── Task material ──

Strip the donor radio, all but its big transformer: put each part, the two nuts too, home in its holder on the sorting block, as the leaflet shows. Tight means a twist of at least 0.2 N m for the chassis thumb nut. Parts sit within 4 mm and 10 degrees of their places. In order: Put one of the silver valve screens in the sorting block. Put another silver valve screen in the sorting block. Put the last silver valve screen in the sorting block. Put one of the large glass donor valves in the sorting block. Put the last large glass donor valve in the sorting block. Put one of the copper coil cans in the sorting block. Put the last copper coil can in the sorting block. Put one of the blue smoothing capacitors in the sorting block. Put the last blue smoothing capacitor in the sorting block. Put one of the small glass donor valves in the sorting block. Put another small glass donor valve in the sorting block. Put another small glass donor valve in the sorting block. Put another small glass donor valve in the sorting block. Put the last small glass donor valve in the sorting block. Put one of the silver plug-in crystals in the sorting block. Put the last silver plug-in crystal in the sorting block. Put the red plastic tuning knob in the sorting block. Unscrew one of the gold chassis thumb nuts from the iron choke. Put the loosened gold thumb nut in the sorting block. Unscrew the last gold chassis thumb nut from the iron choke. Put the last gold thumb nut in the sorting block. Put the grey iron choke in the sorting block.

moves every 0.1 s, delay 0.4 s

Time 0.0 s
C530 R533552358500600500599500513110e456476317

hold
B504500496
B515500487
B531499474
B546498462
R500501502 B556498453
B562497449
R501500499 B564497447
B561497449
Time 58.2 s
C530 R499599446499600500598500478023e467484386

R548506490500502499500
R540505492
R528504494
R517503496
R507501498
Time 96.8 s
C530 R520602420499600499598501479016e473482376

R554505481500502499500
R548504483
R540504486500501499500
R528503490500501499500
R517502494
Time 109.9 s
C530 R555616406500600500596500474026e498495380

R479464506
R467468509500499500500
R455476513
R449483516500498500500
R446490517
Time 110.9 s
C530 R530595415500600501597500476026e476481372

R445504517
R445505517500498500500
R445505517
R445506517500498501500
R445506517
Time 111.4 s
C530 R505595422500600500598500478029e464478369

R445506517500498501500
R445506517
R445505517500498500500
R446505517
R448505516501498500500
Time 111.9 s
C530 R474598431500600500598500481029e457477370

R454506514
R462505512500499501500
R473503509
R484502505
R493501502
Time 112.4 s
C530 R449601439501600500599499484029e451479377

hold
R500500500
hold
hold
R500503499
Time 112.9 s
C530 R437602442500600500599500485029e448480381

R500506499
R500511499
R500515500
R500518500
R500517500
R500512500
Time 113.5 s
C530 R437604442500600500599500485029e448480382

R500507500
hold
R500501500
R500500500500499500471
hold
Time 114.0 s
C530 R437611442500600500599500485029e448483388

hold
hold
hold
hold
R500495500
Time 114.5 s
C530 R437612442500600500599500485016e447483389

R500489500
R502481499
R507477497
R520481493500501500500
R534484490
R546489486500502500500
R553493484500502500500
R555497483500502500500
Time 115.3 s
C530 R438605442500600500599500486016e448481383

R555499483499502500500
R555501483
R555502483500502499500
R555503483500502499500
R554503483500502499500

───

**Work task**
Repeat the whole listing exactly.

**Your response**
Strip the donor radio, all but its big transformer: put each part, the two nuts too, home in its holder on the sorting block, as the leaflet shows. Tight means a twist of at least 0.2 N m for the chassis thumb nut. Parts sit within 4 mm and 10 degrees of their places. In order: Put one of the silver valve screens in the sorting block. Put another silver valve screen in the sorting block. Put the last silver valve screen in the sorting block. Put one of the large glass donor valves in the sorting block. Put the last large glass donor valve in the sorting block. Put one of the copper coil cans in the sorting block. Put the last copper coil can in the sorting block. Put one of the blue smoothing capacitors in the sorting block. Put the last blue smoothing capacitor in the sorting block. Put one of the small glass donor valves in the sorting block. Put another small glass donor valve in the sorting block. Put another small glass donor valve in the sorting block. Put another small glass donor valve in the sorting block. Put the last small glass donor valve in the sorting block. Put one of the silver plug-in crystals in the sorting block. Put the last silver plug-in crystal in the sorting block. Put the red plastic tuning knob in the sorting block. Unscrew one of the gold chassis thumb nuts from the iron choke. Put the loosened gold thumb nut in the sorting block. Unscrew the last gold chassis thumb nut from the iron choke. Put the last gold thumb nut in the sorting block. Put the grey iron choke in the sorting block.

moves every 0.1 s, delay 0.4 s

Time 0.0 s
C530 R533552358500600500599500513110e456476317

hold
B504500496
B515500487
B531499474
B546498462
R500501502 B556498453
B562497449
R501500499 B564497447
B561497449
Time 58.2 s
C530 R499599446499600500598500478023e467484386

R548506490500502499500
R540505492
R528504494
R517503496
R507501498
Time 96.8 s
C530 R520602420499600499598501479016e473482376

R554505481500502499500
R548504483
R540504486500501499500
R528503490500501499500
R517502494
Time 109.9 s
C530 R555616406500600500596500474026e498495380

R479464506
R467468509500499500500
R455476513
R449483516500498500500
R446490517
Time 110.9 s
C530 R530595415500600501597500476026e476481372

R445504517
R445505517500498500500
R445505517
R445506517500498501500
R445506517
Time 111.4 s
C530 R505595422500600500598500478029e464478369

R445506517500498501500
R445506517
R445505517500498500500
R446505517
R448505516501498500500
Time 111.9 s
C530 R474598431500600500598500481029e457477370

R454506514
R462505512500499501500
R473503509
R484502505
R493501502
Time 112.4 s
C530 R449601439501600500599499484029e451479377

hold
R500500500
hold
hold
R500503499
Time 112.9 s
C530 R437602442500600500599500485029e448480381

R500506499
R500511499
R500515500
R500518500
R500517500
R500512500
Time 113.5 s
C530 R437604442500600500599500485029e448480382

R500507500
hold
R500501500
R500500500500499500471
hold
Time 114.0 s
C530 R437611442500600500599500485029e448483388

hold
hold
hold
hold
R500495500
Time 114.5 s
C530 R437612442500600500599500485016e447483389

R500489500
R502481499
R507477497
R520481493500501500500
R534484490
R546489486500502500500
R553493484500502500500
R555497483500502500500
Time 115.3 s
C530 R438605442500600500599500486016e448481383

R555499483499502500500
R555501483
R555502483500502499500
R555503483500502499500
R554503483500502499500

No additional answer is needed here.